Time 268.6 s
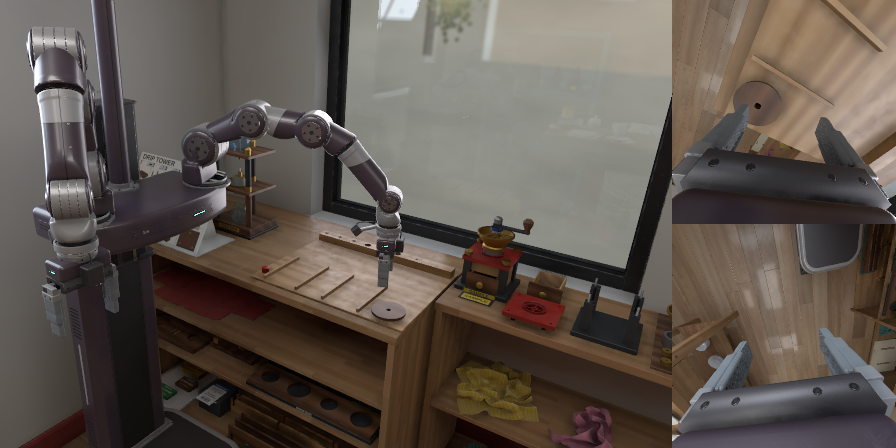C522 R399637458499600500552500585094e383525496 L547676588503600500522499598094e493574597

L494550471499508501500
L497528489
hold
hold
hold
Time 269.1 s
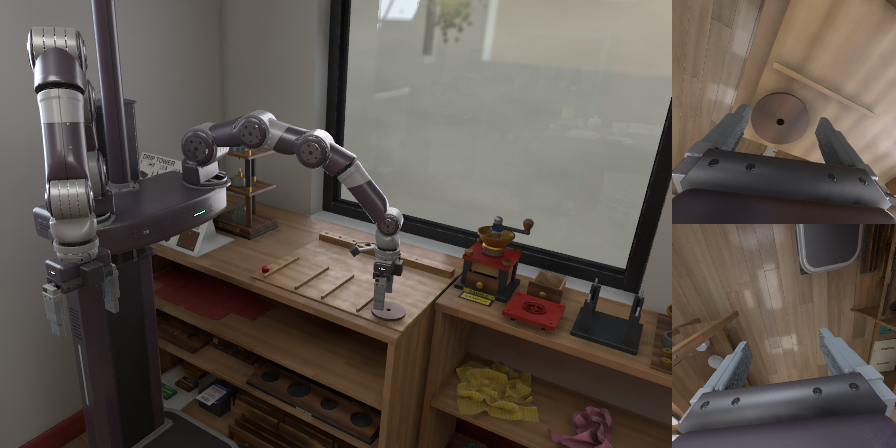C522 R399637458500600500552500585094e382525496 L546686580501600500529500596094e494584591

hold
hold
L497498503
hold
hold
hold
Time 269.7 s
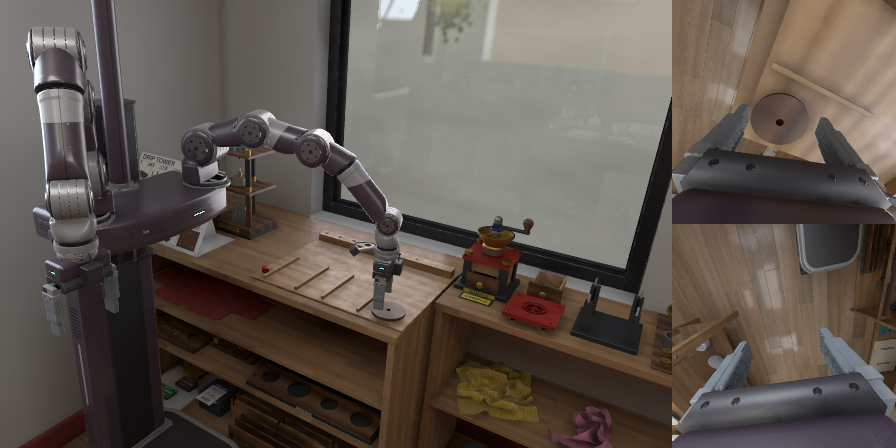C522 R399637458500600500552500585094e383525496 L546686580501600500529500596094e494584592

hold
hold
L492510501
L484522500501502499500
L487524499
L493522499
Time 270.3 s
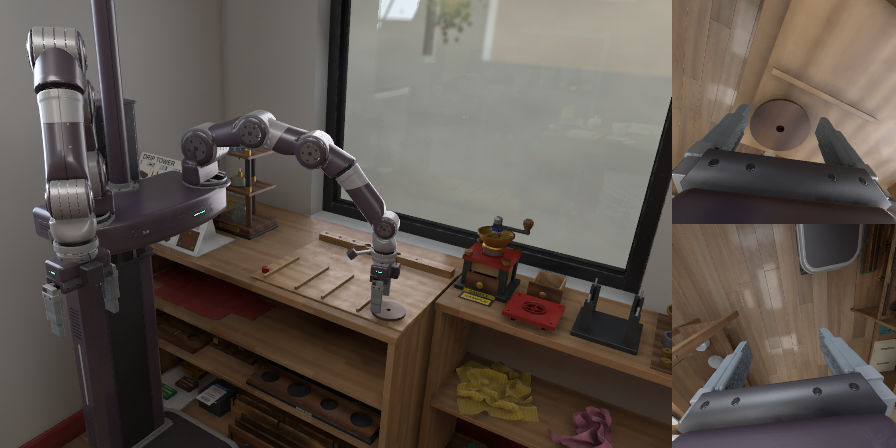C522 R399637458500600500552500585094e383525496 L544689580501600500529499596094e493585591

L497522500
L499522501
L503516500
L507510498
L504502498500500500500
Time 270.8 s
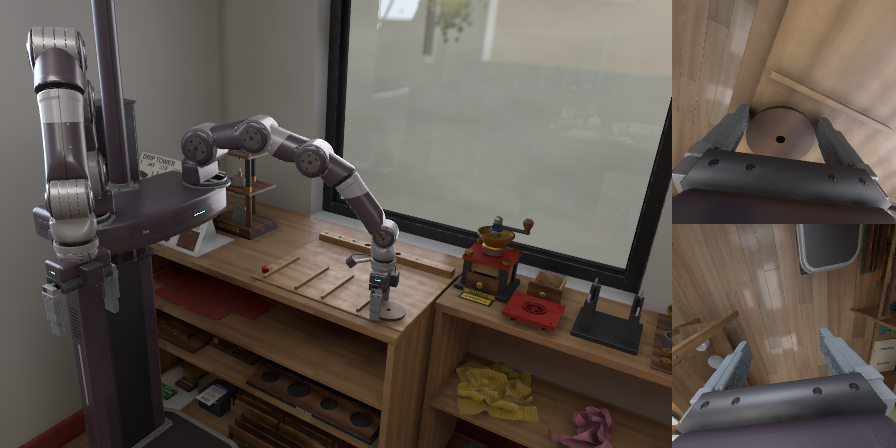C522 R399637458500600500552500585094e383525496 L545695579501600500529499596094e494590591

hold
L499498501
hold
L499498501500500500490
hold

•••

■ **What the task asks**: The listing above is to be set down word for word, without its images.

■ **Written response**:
Time 268.6 s
C522 R399637458499600500552500585094e383525496 L547676588503600500522499598094e493574597

L494550471499508501500
L497528489
hold
hold
hold
Time 269.1 s
C522 R399637458500600500552500585094e382525496 L546686580501600500529500596094e494584591

hold
hold
L497498503
hold
hold
hold
Time 269.7 s
C522 R399637458500600500552500585094e383525496 L546686580501600500529500596094e494584592

hold
hold
L492510501
L484522500501502499500
L487524499
L493522499
Time 270.3 s
C522 R399637458500600500552500585094e383525496 L544689580501600500529499596094e493585591

L497522500
L499522501
L503516500
L507510498
L504502498500500500500
Time 270.8 s
C522 R399637458500600500552500585094e383525496 L545695579501600500529499596094e494590591

hold
L499498501
hold
L499498501500500500490
hold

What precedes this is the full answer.